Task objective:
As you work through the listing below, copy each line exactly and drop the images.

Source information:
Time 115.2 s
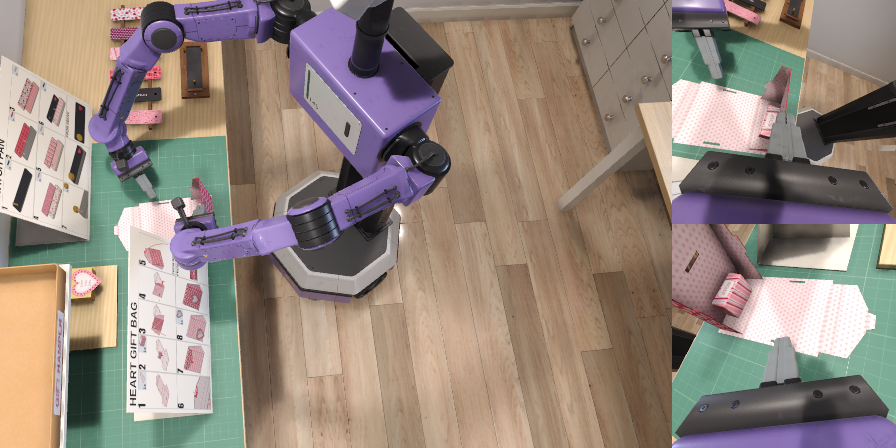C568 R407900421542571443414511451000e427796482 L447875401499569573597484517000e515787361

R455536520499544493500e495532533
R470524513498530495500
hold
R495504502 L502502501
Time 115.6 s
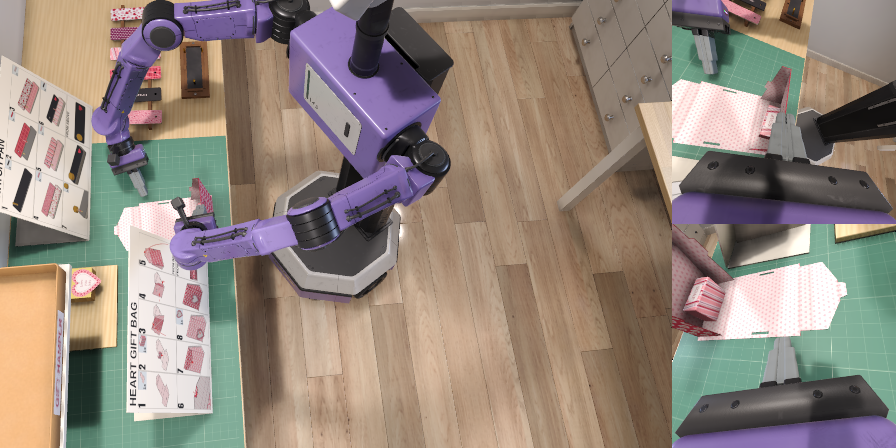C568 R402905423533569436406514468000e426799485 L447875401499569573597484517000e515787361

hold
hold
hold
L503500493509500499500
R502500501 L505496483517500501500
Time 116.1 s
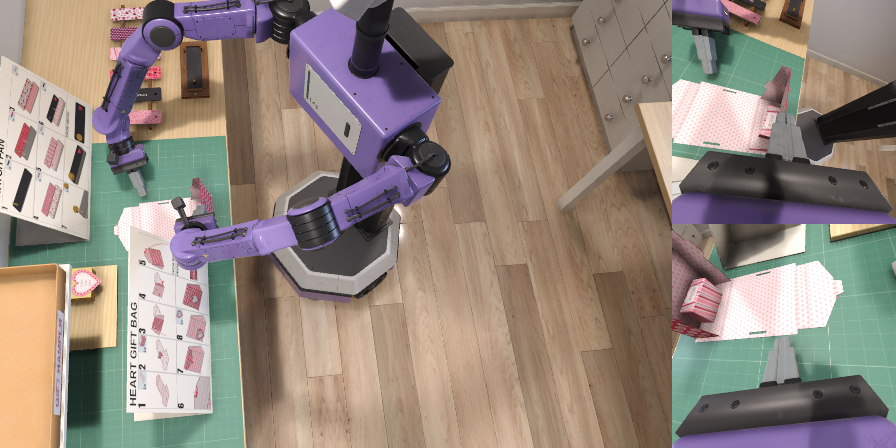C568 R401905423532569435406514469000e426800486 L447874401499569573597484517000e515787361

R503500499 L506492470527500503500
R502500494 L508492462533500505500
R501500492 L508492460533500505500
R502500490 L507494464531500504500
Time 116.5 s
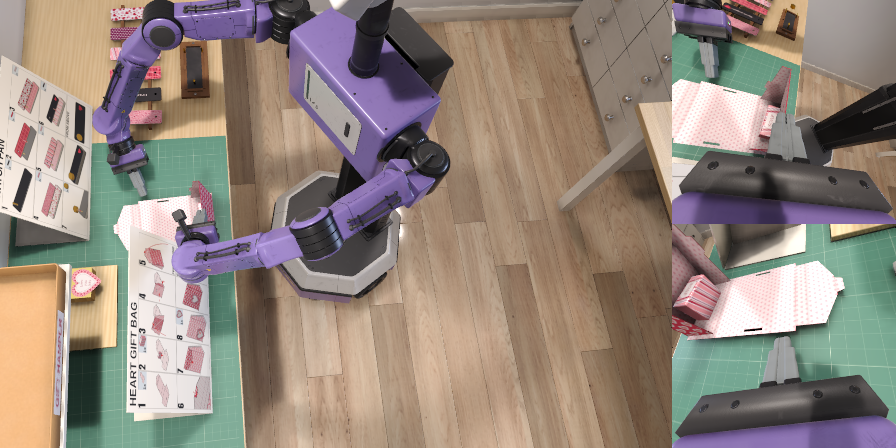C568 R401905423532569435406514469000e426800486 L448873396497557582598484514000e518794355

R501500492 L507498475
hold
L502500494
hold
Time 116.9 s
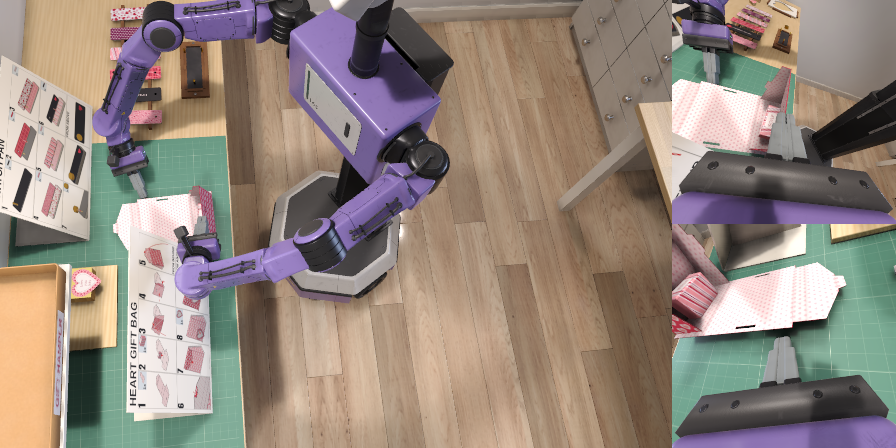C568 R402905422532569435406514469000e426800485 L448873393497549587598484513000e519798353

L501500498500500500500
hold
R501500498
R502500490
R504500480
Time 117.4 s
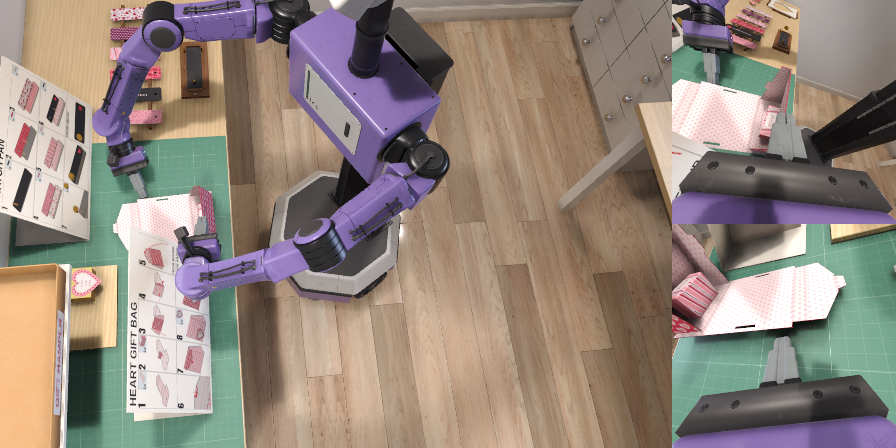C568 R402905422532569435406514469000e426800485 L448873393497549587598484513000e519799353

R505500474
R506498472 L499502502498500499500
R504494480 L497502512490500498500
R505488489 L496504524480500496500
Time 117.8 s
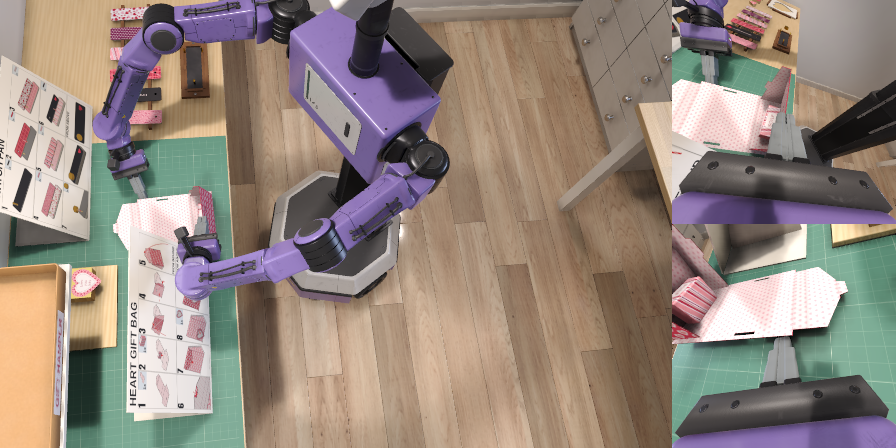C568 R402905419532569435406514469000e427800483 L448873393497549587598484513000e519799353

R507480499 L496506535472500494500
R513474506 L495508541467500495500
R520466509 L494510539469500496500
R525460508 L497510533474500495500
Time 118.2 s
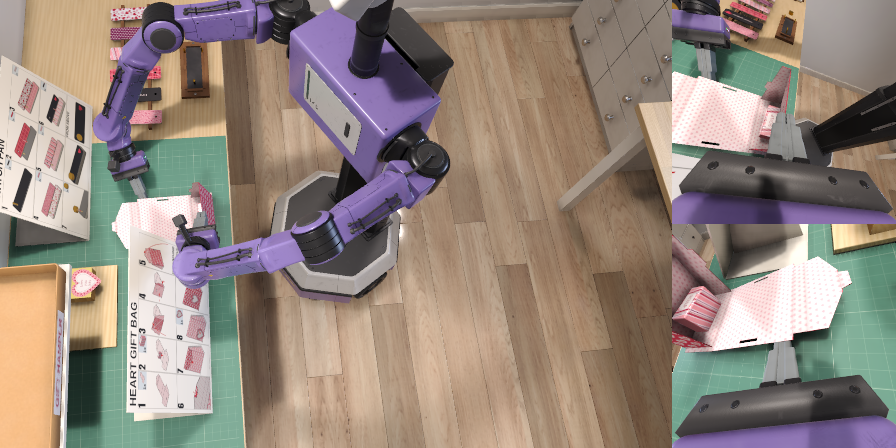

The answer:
Time 115.2 s
C568 R407900421542571443414511451000e427796482 L447875401499569573597484517000e515787361

R455536520499544493500e495532533
R470524513498530495500
hold
R495504502 L502502501
Time 115.6 s
C568 R402905423533569436406514468000e426799485 L447875401499569573597484517000e515787361

hold
hold
hold
L503500493509500499500
R502500501 L505496483517500501500
Time 116.1 s
C568 R401905423532569435406514469000e426800486 L447874401499569573597484517000e515787361

R503500499 L506492470527500503500
R502500494 L508492462533500505500
R501500492 L508492460533500505500
R502500490 L507494464531500504500
Time 116.5 s
C568 R401905423532569435406514469000e426800486 L448873396497557582598484514000e518794355

R501500492 L507498475
hold
L502500494
hold
Time 116.9 s
C568 R402905422532569435406514469000e426800485 L448873393497549587598484513000e519798353

L501500498500500500500
hold
R501500498
R502500490
R504500480
Time 117.4 s
C568 R402905422532569435406514469000e426800485 L448873393497549587598484513000e519799353

R505500474
R506498472 L499502502498500499500
R504494480 L497502512490500498500
R505488489 L496504524480500496500
Time 117.8 s
C568 R402905419532569435406514469000e427800483 L448873393497549587598484513000e519799353

R507480499 L496506535472500494500
R513474506 L495508541467500495500
R520466509 L494510539469500496500
R525460508 L497510533474500495500
Time 118.2 s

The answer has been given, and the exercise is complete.